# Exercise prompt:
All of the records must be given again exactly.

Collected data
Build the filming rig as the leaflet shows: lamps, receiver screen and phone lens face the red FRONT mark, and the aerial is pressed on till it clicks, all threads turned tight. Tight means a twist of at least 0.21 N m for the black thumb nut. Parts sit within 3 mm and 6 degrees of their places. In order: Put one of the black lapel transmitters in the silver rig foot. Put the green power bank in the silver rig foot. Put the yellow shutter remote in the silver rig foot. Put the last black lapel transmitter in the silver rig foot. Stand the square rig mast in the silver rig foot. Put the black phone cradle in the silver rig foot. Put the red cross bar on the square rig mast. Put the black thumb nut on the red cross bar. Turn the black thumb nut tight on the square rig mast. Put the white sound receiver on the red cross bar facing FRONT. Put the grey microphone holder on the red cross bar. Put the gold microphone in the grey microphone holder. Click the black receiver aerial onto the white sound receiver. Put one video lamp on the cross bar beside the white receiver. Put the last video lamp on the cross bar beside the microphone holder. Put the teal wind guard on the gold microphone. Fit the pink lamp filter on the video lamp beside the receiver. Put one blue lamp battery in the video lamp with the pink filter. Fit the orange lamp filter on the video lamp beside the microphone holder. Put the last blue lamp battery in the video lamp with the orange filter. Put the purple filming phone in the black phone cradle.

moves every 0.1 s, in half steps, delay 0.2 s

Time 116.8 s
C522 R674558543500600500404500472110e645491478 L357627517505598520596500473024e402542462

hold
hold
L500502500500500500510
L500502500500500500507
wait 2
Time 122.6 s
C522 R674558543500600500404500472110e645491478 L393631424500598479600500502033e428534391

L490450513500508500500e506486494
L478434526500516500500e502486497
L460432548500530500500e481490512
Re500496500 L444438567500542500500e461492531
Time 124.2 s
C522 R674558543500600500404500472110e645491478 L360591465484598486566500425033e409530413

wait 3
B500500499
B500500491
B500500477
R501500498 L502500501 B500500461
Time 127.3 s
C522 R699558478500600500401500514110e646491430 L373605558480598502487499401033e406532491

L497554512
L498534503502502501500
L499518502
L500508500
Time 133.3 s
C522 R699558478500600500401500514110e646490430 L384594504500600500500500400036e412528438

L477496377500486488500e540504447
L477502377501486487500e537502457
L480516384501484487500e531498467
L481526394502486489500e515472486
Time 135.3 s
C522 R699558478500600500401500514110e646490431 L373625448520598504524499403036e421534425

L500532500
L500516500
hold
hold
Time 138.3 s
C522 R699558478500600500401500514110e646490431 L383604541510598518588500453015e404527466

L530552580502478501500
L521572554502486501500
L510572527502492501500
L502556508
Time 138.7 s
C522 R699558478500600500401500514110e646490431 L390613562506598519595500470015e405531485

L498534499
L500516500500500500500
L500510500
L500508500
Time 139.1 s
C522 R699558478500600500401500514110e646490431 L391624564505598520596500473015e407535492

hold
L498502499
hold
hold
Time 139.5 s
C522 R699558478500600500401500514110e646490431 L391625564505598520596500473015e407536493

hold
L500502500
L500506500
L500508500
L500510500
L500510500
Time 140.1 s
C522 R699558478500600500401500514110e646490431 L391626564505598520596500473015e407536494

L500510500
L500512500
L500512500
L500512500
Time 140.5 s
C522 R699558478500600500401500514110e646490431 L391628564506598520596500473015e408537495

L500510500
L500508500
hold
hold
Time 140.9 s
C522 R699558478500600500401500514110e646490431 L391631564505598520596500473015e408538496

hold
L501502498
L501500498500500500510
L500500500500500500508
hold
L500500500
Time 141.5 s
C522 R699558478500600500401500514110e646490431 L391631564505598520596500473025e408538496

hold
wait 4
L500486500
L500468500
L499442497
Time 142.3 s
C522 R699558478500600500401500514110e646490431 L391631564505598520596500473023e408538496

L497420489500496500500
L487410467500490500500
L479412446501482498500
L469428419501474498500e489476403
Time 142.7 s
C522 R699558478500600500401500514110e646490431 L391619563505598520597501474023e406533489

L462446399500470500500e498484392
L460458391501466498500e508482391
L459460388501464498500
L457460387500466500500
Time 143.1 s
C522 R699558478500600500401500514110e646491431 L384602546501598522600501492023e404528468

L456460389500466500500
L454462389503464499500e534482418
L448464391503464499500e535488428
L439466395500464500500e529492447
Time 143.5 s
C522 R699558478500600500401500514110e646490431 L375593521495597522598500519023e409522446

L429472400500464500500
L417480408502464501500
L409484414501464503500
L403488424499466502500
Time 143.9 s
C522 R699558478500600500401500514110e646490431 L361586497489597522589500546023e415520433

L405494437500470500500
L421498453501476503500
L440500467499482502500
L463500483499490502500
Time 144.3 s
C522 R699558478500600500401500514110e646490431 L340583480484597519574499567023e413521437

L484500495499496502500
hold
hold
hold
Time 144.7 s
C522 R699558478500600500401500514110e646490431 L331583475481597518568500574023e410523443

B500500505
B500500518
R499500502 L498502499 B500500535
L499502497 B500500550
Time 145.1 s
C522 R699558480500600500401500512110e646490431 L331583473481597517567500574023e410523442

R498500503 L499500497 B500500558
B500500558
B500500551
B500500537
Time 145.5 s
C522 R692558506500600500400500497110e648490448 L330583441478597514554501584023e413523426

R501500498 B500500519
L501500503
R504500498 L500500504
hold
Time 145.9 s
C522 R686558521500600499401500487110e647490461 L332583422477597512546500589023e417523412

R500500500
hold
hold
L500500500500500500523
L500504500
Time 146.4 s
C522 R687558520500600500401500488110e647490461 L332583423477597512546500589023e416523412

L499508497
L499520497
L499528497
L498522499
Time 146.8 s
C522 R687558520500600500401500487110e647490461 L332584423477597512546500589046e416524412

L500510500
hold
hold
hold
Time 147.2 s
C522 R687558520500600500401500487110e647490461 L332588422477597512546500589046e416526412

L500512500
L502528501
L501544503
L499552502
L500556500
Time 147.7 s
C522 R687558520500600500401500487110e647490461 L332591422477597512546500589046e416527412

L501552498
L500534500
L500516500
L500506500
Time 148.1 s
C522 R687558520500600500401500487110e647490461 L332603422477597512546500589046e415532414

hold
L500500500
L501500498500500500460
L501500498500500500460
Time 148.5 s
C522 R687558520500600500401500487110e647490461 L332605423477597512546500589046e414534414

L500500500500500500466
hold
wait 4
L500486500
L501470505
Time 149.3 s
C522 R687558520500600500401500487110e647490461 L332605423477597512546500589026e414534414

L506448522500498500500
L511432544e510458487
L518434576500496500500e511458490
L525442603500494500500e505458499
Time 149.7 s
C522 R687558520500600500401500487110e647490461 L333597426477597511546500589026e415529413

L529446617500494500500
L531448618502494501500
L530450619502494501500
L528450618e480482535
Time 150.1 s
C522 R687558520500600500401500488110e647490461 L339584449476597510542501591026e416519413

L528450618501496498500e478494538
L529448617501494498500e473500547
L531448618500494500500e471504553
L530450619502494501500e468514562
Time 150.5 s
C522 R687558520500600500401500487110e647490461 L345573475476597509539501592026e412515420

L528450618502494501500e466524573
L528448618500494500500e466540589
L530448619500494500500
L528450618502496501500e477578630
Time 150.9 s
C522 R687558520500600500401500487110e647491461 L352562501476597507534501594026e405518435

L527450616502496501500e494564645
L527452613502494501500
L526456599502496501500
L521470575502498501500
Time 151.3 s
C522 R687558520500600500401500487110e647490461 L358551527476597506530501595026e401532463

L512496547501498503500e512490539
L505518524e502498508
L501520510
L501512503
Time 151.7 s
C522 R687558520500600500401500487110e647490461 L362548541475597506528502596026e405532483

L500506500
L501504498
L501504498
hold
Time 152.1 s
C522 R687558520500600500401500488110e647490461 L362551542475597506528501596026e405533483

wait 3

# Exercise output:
Build the filming rig as the leaflet shows: lamps, receiver screen and phone lens face the red FRONT mark, and the aerial is pressed on till it clicks, all threads turned tight. Tight means a twist of at least 0.21 N m for the black thumb nut. Parts sit within 3 mm and 6 degrees of their places. In order: Put one of the black lapel transmitters in the silver rig foot. Put the green power bank in the silver rig foot. Put the yellow shutter remote in the silver rig foot. Put the last black lapel transmitter in the silver rig foot. Stand the square rig mast in the silver rig foot. Put the black phone cradle in the silver rig foot. Put the red cross bar on the square rig mast. Put the black thumb nut on the red cross bar. Turn the black thumb nut tight on the square rig mast. Put the white sound receiver on the red cross bar facing FRONT. Put the grey microphone holder on the red cross bar. Put the gold microphone in the grey microphone holder. Click the black receiver aerial onto the white sound receiver. Put one video lamp on the cross bar beside the white receiver. Put the last video lamp on the cross bar beside the microphone holder. Put the teal wind guard on the gold microphone. Fit the pink lamp filter on the video lamp beside the receiver. Put one blue lamp battery in the video lamp with the pink filter. Fit the orange lamp filter on the video lamp beside the microphone holder. Put the last blue lamp battery in the video lamp with the orange filter. Put the purple filming phone in the black phone cradle.

moves every 0.1 s, in half steps, delay 0.2 s

Time 116.8 s
C522 R674558543500600500404500472110e645491478 L357627517505598520596500473024e402542462

hold
hold
L500502500500500500510
L500502500500500500507
wait 2
Time 122.6 s
C522 R674558543500600500404500472110e645491478 L393631424500598479600500502033e428534391

L490450513500508500500e506486494
L478434526500516500500e502486497
L460432548500530500500e481490512
Re500496500 L444438567500542500500e461492531
Time 124.2 s
C522 R674558543500600500404500472110e645491478 L360591465484598486566500425033e409530413

wait 3
B500500499
B500500491
B500500477
R501500498 L502500501 B500500461
Time 127.3 s
C522 R699558478500600500401500514110e646491430 L373605558480598502487499401033e406532491

L497554512
L498534503502502501500
L499518502
L500508500
Time 133.3 s
C522 R699558478500600500401500514110e646490430 L384594504500600500500500400036e412528438

L477496377500486488500e540504447
L477502377501486487500e537502457
L480516384501484487500e531498467
L481526394502486489500e515472486
Time 135.3 s
C522 R699558478500600500401500514110e646490431 L373625448520598504524499403036e421534425

L500532500
L500516500
hold
hold
Time 138.3 s
C522 R699558478500600500401500514110e646490431 L383604541510598518588500453015e404527466

L530552580502478501500
L521572554502486501500
L510572527502492501500
L502556508
Time 138.7 s
C522 R699558478500600500401500514110e646490431 L390613562506598519595500470015e405531485

L498534499
L500516500500500500500
L500510500
L500508500
Time 139.1 s
C522 R699558478500600500401500514110e646490431 L391624564505598520596500473015e407535492

hold
L498502499
hold
hold
Time 139.5 s
C522 R699558478500600500401500514110e646490431 L391625564505598520596500473015e407536493

hold
L500502500
L500506500
L500508500
L500510500
L500510500
Time 140.1 s
C522 R699558478500600500401500514110e646490431 L391626564505598520596500473015e407536494

L500510500
L500512500
L500512500
L500512500
Time 140.5 s
C522 R699558478500600500401500514110e646490431 L391628564506598520596500473015e408537495

L500510500
L500508500
hold
hold
Time 140.9 s
C522 R699558478500600500401500514110e646490431 L391631564505598520596500473015e408538496

hold
L501502498
L501500498500500500510
L500500500500500500508
hold
L500500500
Time 141.5 s
C522 R699558478500600500401500514110e646490431 L391631564505598520596500473025e408538496

hold
wait 4
L500486500
L500468500
L499442497
Time 142.3 s
C522 R699558478500600500401500514110e646490431 L391631564505598520596500473023e408538496

L497420489500496500500
L487410467500490500500
L479412446501482498500
L469428419501474498500e489476403
Time 142.7 s
C522 R699558478500600500401500514110e646490431 L391619563505598520597501474023e406533489

L462446399500470500500e498484392
L460458391501466498500e508482391
L459460388501464498500
L457460387500466500500
Time 143.1 s
C522 R699558478500600500401500514110e646491431 L384602546501598522600501492023e404528468

L456460389500466500500
L454462389503464499500e534482418
L448464391503464499500e535488428
L439466395500464500500e529492447
Time 143.5 s
C522 R699558478500600500401500514110e646490431 L375593521495597522598500519023e409522446

L429472400500464500500
L417480408502464501500
L409484414501464503500
L403488424499466502500
Time 143.9 s
C522 R699558478500600500401500514110e646490431 L361586497489597522589500546023e415520433

L405494437500470500500
L421498453501476503500
L440500467499482502500
L463500483499490502500
Time 144.3 s
C522 R699558478500600500401500514110e646490431 L340583480484597519574499567023e413521437

L484500495499496502500
hold
hold
hold
Time 144.7 s
C522 R699558478500600500401500514110e646490431 L331583475481597518568500574023e410523443

B500500505
B500500518
R499500502 L498502499 B500500535
L499502497 B500500550
Time 145.1 s
C522 R699558480500600500401500512110e646490431 L331583473481597517567500574023e410523442

R498500503 L499500497 B500500558
B500500558
B500500551
B500500537
Time 145.5 s
C522 R692558506500600500400500497110e648490448 L330583441478597514554501584023e413523426

R501500498 B500500519
L501500503
R504500498 L500500504
hold
Time 145.9 s
C522 R686558521500600499401500487110e647490461 L332583422477597512546500589023e417523412

R500500500
hold
hold
L500500500500500500523
L500504500
Time 146.4 s
C522 R687558520500600500401500488110e647490461 L332583423477597512546500589023e416523412

L499508497
L499520497
L499528497
L498522499
Time 146.8 s
C522 R687558520500600500401500487110e647490461 L332584423477597512546500589046e416524412

L500510500
hold
hold
hold
Time 147.2 s
C522 R687558520500600500401500487110e647490461 L332588422477597512546500589046e416526412

L500512500
L502528501
L501544503
L499552502
L500556500
Time 147.7 s
C522 R687558520500600500401500487110e647490461 L332591422477597512546500589046e416527412

L501552498
L500534500
L500516500
L500506500
Time 148.1 s
C522 R687558520500600500401500487110e647490461 L332603422477597512546500589046e415532414

hold
L500500500
L501500498500500500460
L501500498500500500460
Time 148.5 s
C522 R687558520500600500401500487110e647490461 L332605423477597512546500589046e414534414

L500500500500500500466
hold
wait 4
L500486500
L501470505
Time 149.3 s
C522 R687558520500600500401500487110e647490461 L332605423477597512546500589026e414534414

L506448522500498500500
L511432544e510458487
L518434576500496500500e511458490
L525442603500494500500e505458499
Time 149.7 s
C522 R687558520500600500401500487110e647490461 L333597426477597511546500589026e415529413

L529446617500494500500
L531448618502494501500
L530450619502494501500
L528450618e480482535
Time 150.1 s
C522 R687558520500600500401500488110e647490461 L339584449476597510542501591026e416519413

L528450618501496498500e478494538
L529448617501494498500e473500547
L531448618500494500500e471504553
L530450619502494501500e468514562
Time 150.5 s
C522 R687558520500600500401500487110e647490461 L345573475476597509539501592026e412515420

L528450618502494501500e466524573
L528448618500494500500e466540589
L530448619500494500500
L528450618502496501500e477578630
Time 150.9 s
C522 R687558520500600500401500487110e647491461 L352562501476597507534501594026e405518435

L527450616502496501500e494564645
L527452613502494501500
L526456599502496501500
L521470575502498501500
Time 151.3 s
C522 R687558520500600500401500487110e647490461 L358551527476597506530501595026e401532463

L512496547501498503500e512490539
L505518524e502498508
L501520510
L501512503
Time 151.7 s
C522 R687558520500600500401500487110e647490461 L362548541475597506528502596026e405532483

L500506500
L501504498
L501504498
hold
Time 152.1 s
C522 R687558520500600500401500488110e647490461 L362551542475597506528501596026e405533483

wait 3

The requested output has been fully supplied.